Attorney Eugene S. Calhoun appealed from the recommendation of the referee that his license to practice law be suspended for three years as discipline for conduct that resulted in two convictions for possession and delivery of cocaine and for numerous misrepresentations to the sentencing court, the prosecutor and physicians concerning his use of cocaine and the type of treatment for addiction he pursued. We determine that the seriousness of Attorney Calhoun's misconduct warrants the recommended license suspension and we make its commencement retroactive to September 20, 1994, the date on which we summarily suspended Attorney Calhoun's license, upon motion of the Board of Attorneys Professional Responsibility (Board) when it filed the complaint in this proceeding, following his felony conviction of two counts of delivery of cocaine. In addition, we impose on Attorney Calhoun the conditions recommended by the referee to address his recovery from addiction.
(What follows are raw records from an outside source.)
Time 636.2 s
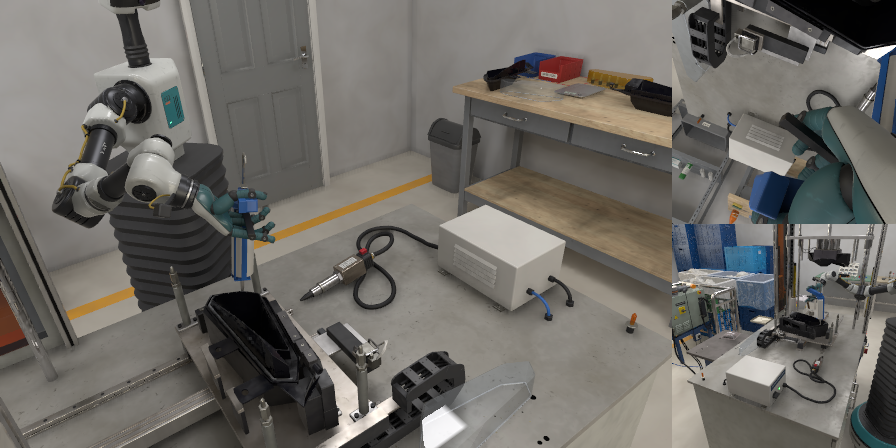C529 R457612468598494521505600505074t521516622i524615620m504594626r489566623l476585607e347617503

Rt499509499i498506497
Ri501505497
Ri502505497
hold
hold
Attorney Calhoun was admitted to practice law in Wisconsin in 1950 and practiced in Madison. He has not previously been the subject of an attorney disciplinary proceeding. In the instant proceeding, he agreed to plea no contest to the Board's complaint in return for which the Board urged the referee to recommend a one-year license suspension retroactive to the date of summary suspension as discipline. Thus, the facts found by the referee, Attorney Jean DiMotto, are not in dispute.

Attorney Calhoun began using cocaine in the spring of 1984 during a social outing with two clients *667 and others who knew he was a lawyer. Between that time and the spring of 1987, he ingested cocaine on most weekends. His drug use was known by some cocaine dealers, who would call him at his law office or at his home to arrange sales.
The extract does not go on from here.